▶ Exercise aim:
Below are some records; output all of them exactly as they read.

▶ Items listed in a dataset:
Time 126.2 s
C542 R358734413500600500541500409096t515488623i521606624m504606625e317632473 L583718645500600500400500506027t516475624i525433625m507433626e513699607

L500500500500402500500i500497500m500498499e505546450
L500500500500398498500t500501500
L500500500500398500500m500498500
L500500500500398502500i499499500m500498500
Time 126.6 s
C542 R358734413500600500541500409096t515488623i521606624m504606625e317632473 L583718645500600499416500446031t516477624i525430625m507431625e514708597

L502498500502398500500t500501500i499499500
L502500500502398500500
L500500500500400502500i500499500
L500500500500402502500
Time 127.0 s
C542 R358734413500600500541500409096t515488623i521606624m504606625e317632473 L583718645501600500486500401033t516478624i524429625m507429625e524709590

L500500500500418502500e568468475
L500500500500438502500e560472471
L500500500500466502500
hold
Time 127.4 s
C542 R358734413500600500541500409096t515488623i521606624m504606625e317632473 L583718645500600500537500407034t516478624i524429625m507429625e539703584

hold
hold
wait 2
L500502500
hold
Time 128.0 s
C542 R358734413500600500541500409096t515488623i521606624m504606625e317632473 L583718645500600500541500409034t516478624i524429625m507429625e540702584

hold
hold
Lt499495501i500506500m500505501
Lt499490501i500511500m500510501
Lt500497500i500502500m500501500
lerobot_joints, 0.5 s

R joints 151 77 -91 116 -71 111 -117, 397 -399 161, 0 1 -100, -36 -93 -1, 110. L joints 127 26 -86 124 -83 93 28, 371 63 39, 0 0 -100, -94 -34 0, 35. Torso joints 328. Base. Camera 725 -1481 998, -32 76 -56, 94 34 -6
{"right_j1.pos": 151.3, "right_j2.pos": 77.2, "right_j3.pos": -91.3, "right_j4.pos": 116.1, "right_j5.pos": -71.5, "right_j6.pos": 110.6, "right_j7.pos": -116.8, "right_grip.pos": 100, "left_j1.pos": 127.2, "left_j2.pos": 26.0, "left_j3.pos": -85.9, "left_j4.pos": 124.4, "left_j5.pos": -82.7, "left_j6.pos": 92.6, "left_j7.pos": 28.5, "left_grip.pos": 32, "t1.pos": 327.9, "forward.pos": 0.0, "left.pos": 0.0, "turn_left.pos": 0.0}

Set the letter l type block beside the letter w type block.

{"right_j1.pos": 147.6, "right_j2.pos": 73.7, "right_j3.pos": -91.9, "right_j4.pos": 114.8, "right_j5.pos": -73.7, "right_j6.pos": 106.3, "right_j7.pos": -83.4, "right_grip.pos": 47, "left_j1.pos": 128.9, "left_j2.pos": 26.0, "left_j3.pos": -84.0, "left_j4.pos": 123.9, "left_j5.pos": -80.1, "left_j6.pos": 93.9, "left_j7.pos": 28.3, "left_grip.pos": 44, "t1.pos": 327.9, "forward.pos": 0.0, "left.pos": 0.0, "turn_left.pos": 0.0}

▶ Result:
Time 126.2 s
C542 R358734413500600500541500409096t515488623i521606624m504606625e317632473 L583718645500600500400500506027t516475624i525433625m507433626e513699607

L500500500500402500500i500497500m500498499e505546450
L500500500500398498500t500501500
L500500500500398500500m500498500
L500500500500398502500i499499500m500498500
Time 126.6 s
C542 R358734413500600500541500409096t515488623i521606624m504606625e317632473 L583718645500600499416500446031t516477624i525430625m507431625e514708597

L502498500502398500500t500501500i499499500
L502500500502398500500
L500500500500400502500i500499500
L500500500500402502500
Time 127.0 s
C542 R358734413500600500541500409096t515488623i521606624m504606625e317632473 L583718645501600500486500401033t516478624i524429625m507429625e524709590

L500500500500418502500e568468475
L500500500500438502500e560472471
L500500500500466502500
hold
Time 127.4 s
C542 R358734413500600500541500409096t515488623i521606624m504606625e317632473 L583718645500600500537500407034t516478624i524429625m507429625e539703584

hold
hold
wait 2
L500502500
hold
Time 128.0 s
C542 R358734413500600500541500409096t515488623i521606624m504606625e317632473 L583718645500600500541500409034t516478624i524429625m507429625e540702584

hold
hold
Lt499495501i500506500m500505501
Lt499490501i500511500m500510501
Lt500497500i500502500m500501500
lerobot_joints, 0.5 s

R joints 151 77 -91 116 -71 111 -117, 397 -399 161, 0 1 -100, -36 -93 -1, 110. L joints 127 26 -86 124 -83 93 28, 371 63 39, 0 0 -100, -94 -34 0, 35. Torso joints 328. Base. Camera 725 -1481 998, -32 76 -56, 94 34 -6
{"right_j1.pos": 151.3, "right_j2.pos": 77.2, "right_j3.pos": -91.3, "right_j4.pos": 116.1, "right_j5.pos": -71.5, "right_j6.pos": 110.6, "right_j7.pos": -116.8, "right_grip.pos": 100, "left_j1.pos": 127.2, "left_j2.pos": 26.0, "left_j3.pos": -85.9, "left_j4.pos": 124.4, "left_j5.pos": -82.7, "left_j6.pos": 92.6, "left_j7.pos": 28.5, "left_grip.pos": 32, "t1.pos": 327.9, "forward.pos": 0.0, "left.pos": 0.0, "turn_left.pos": 0.0}

Set the letter l type block beside the letter w type block.

{"right_j1.pos": 147.6, "right_j2.pos": 73.7, "right_j3.pos": -91.9, "right_j4.pos": 114.8, "right_j5.pos": -73.7, "right_j6.pos": 106.3, "right_j7.pos": -83.4, "right_grip.pos": 47, "left_j1.pos": 128.9, "left_j2.pos": 26.0, "left_j3.pos": -84.0, "left_j4.pos": 123.9, "left_j5.pos": -80.1, "left_j6.pos": 93.9, "left_j7.pos": 28.3, "left_grip.pos": 44, "t1.pos": 327.9, "forward.pos": 0.0, "left.pos": 0.0, "turn_left.pos": 0.0}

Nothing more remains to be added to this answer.